Além disso, por causa do turismo, suponho, eles tinham instalado aqueles focos de luz para iluminar certas partes do prédio, como a cúpula – que estava toda iluminada – e o frontispício da igreja, com seu enorme pórtico de entrada. Mas a parte posterior do prédio, onde parei, estava bem escura. O que, afinal, me convinha perfeitamente.

Escondi a bicicleta atrás de uma lixeira, deixei o capacete pendurado no guidão e me aproximei de uma janela. A Missão foi construída há mais ou menos um quinquilhão de anos, quando não existia ar-condicionado ou aquecimento central e, para refrescar no verão e aquecer no inverno, as construções tinham paredes muito grossas. Com isto, todas as janelas do lugar tinham uma profundidade de uns trinta centímetros, com mais outros trinta de recuo na parte interior.

Subi num desses parapeitos, olhando ao redor para ver se alguém estava me vendo. Mas só havia por perto um par de guaxinins fuçando em volta da lixeira, em busca de algum resto do almoço. Levei as mãos ao rosto como uma viseira, para proteger os olhos da luz da lua, e olhei para dentro.

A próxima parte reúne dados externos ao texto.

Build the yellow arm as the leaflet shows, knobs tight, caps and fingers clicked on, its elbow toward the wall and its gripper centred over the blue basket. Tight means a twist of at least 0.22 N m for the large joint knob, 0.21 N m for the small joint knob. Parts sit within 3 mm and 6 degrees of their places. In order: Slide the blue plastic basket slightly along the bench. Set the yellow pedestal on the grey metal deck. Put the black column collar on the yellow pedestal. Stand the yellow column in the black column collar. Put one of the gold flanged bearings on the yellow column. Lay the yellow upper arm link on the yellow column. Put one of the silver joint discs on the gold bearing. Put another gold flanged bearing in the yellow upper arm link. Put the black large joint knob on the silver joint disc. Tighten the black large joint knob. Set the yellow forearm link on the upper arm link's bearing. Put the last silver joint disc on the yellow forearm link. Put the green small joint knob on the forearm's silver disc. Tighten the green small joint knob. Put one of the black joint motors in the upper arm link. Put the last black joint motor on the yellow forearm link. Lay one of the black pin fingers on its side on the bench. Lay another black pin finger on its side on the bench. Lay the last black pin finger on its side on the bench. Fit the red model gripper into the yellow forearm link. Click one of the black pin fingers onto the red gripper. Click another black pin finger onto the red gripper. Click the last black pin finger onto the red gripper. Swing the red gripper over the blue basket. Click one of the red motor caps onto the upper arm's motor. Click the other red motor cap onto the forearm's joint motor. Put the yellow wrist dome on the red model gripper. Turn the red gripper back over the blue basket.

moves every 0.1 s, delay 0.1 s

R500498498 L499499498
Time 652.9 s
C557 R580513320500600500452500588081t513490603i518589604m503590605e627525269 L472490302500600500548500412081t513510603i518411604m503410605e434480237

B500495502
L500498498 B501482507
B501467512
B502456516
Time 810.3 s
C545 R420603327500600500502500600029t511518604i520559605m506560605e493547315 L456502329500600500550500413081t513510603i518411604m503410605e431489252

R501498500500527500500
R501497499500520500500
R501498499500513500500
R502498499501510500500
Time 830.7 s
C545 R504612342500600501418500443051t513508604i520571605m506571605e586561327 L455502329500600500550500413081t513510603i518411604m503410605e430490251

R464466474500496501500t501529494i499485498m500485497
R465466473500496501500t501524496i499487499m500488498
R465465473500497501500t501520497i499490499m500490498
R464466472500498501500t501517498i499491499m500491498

Não levei mais que um segundo para quebrar o vidro de uma das antiquadas vidraças de ferro, esticar o braço lá para dentro e abrir a janela. O mais difícil em matéria de arrombar uma janela não é propriamente o momento de quebrar o vidro ou mesmo de conseguir abrir a maçaneta. O pior é tirar a mão depois sem se cortar.